Where, as is usually the case in chronic diseases, various antipsoric remedies are necessary, the more frequent sudden change of them is a sign that the physician has selected neither the one nor the other in an appropriately homoeopathic manner, and had not properly investigated the leading symptoms of the case before prescribing a new remedy. This is a frequent fault into which the homoeopathic physician falls in urgent cases of chronic diseases, but oftener still in acute diseases from overhaste, especially when the patient is a person very dear to his heart. I cannot too urgently warn against this fault.

Then the patient naturally falls into such an irritated state that, as we say, no medicine acts, or shows its effect,* yea, so that the power of response in the patient is in danger of flaring up and expiring at the least further dose of medicine. In such a case no further benefit can be had through medicine, but there may be in use a calming mesmeric stroke made from the crown of the head (on which both the extended hands should rest for about a minute) slowly down over the body, passing over the throat, shoulders, arms, hands, knees and legs down over the feet and toes. This may be repeated if necessary.

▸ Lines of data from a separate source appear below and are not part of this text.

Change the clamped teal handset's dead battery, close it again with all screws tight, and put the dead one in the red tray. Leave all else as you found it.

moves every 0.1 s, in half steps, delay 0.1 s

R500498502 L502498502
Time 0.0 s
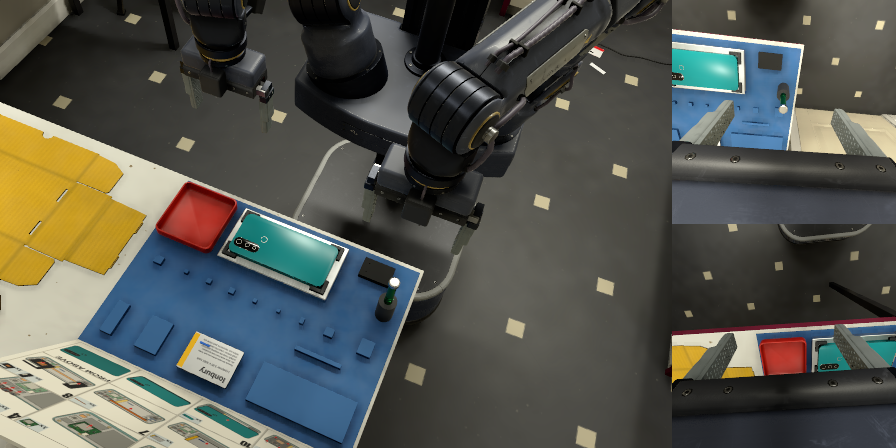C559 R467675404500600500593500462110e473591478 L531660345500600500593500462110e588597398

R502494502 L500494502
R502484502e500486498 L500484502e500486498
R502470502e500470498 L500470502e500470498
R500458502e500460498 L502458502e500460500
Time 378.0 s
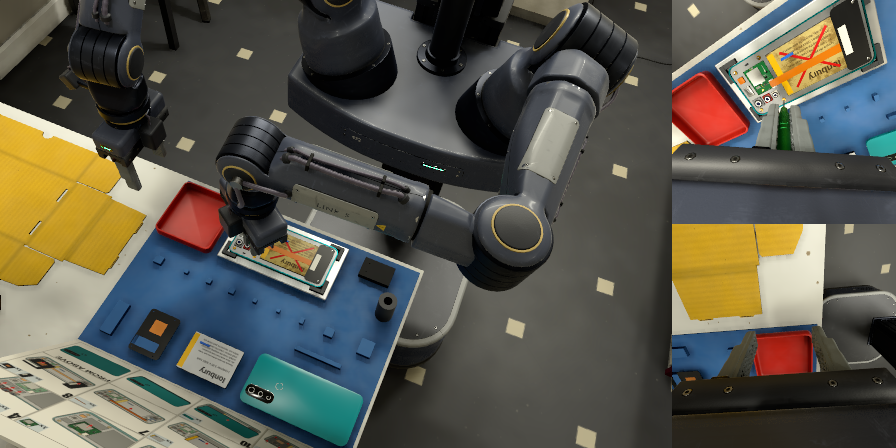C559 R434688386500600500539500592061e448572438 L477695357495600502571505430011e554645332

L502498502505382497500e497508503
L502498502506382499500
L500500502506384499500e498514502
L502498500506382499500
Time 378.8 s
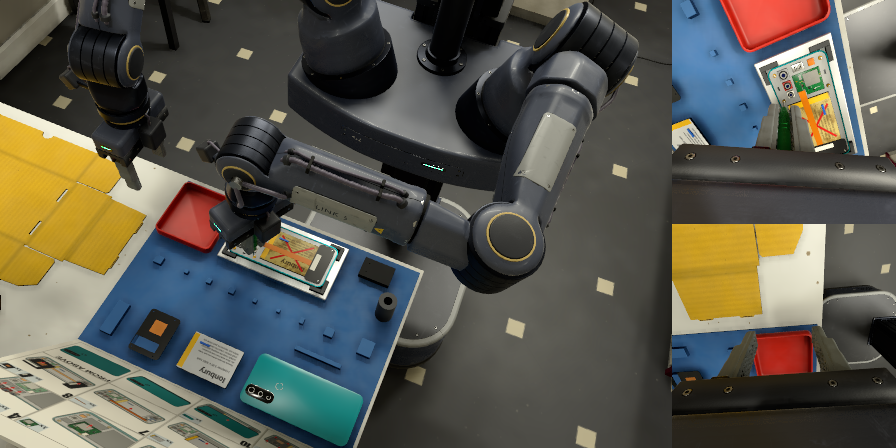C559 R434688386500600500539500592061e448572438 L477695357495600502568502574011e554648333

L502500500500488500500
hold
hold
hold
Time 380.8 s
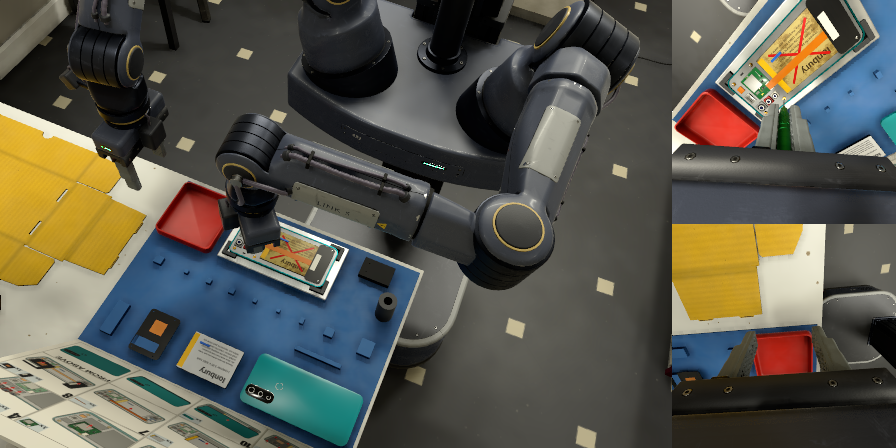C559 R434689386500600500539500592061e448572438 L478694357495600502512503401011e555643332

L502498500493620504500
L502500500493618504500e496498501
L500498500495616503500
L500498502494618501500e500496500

A dose of homoeopathic medicine may also be moderated and softened by allowing the patient to smell a small pellet moistened with the selected remedy in a high potency, and placed in a vial the mouth of which is held to the nostril of the patient, who draws in only a momentary little whiff of it. By such an inhalation the powers of any potentized medicine may be communicated to the patient in any degree of strength. One or more such medicated pellets, and even those of a larger size may be in the smelling-bottle, and by allowing the patient to take longer or stronger whiffs, the dose may be increased a hundred fold as compared with the smallest first mentioned. The period of action of the power of a potentized medicine taken in by such inhalation and spread over so large a surface (as that of the nostrils and of the lungs) last as long as that of a small massive dose taken through the mouth and the fauces.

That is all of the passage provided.